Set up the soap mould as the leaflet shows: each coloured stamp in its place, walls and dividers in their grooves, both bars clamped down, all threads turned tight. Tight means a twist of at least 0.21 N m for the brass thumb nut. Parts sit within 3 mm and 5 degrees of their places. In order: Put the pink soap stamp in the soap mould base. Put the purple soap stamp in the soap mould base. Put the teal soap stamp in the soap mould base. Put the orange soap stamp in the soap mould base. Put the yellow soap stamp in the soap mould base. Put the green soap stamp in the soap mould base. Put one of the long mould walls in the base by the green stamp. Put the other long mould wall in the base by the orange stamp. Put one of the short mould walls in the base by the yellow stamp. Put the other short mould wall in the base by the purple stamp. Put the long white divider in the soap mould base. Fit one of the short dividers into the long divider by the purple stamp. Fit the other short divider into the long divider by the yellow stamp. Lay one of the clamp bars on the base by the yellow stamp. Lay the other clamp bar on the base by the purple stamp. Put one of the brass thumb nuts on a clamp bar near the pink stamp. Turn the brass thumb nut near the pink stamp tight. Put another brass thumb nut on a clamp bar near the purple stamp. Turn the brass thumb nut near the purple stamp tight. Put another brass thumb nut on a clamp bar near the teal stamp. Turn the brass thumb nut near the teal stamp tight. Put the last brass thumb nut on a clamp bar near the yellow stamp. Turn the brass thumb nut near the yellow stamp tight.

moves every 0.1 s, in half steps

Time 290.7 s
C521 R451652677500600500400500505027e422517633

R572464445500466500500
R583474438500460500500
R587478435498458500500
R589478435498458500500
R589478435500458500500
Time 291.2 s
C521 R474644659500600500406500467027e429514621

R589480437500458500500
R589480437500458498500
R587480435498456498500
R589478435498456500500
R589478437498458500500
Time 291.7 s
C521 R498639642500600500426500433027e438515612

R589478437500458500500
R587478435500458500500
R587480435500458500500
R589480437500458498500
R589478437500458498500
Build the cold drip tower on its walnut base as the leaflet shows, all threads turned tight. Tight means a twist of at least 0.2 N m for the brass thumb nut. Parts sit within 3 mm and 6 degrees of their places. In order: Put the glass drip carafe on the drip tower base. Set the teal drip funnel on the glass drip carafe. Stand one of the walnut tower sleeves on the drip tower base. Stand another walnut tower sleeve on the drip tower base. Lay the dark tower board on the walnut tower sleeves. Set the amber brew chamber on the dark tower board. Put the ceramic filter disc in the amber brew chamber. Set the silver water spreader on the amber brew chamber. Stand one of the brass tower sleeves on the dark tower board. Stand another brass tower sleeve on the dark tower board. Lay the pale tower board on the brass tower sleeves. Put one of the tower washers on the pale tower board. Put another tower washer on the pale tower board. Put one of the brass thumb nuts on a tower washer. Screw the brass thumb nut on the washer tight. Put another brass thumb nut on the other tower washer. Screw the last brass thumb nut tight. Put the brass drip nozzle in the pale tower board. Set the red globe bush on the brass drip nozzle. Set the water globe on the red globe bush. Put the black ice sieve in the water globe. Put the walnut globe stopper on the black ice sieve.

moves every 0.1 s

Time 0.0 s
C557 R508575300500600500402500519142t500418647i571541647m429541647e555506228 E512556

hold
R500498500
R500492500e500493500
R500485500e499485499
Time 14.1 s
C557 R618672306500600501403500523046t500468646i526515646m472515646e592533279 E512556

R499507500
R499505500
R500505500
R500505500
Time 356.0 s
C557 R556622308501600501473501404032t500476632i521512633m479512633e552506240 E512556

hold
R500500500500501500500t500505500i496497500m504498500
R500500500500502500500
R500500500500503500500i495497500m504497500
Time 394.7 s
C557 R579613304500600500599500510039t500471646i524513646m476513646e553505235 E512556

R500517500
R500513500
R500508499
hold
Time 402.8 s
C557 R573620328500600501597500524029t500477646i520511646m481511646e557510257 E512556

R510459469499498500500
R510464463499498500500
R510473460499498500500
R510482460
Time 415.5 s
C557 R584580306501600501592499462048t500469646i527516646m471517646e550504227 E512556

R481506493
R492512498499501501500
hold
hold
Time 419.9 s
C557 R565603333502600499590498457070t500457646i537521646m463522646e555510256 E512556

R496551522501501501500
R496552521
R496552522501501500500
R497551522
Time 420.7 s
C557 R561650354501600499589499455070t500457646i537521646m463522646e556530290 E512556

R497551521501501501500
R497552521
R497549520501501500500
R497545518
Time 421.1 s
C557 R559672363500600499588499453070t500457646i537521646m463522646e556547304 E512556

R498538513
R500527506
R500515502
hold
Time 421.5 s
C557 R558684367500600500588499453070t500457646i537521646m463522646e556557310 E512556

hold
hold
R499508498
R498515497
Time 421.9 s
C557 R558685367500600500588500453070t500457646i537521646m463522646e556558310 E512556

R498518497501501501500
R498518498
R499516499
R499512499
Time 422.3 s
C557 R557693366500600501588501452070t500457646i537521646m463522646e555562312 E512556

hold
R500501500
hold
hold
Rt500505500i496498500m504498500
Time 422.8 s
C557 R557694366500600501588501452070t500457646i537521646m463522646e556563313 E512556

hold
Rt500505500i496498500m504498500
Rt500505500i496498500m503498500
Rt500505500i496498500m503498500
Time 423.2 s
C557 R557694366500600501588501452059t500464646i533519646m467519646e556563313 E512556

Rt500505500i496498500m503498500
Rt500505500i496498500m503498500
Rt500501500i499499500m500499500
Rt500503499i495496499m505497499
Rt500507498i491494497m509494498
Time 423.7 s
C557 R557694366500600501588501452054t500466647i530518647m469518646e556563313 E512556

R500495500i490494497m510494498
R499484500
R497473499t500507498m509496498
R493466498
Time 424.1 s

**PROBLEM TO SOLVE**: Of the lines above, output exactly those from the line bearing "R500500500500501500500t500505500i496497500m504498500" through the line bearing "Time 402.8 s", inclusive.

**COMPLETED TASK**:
R500500500500501500500t500505500i496497500m504498500
R500500500500502500500
R500500500500503500500i495497500m504497500
Time 394.7 s
C557 R579613304500600500599500510039t500471646i524513646m476513646e553505235 E512556

R500517500
R500513500
R500508499
hold
Time 402.8 s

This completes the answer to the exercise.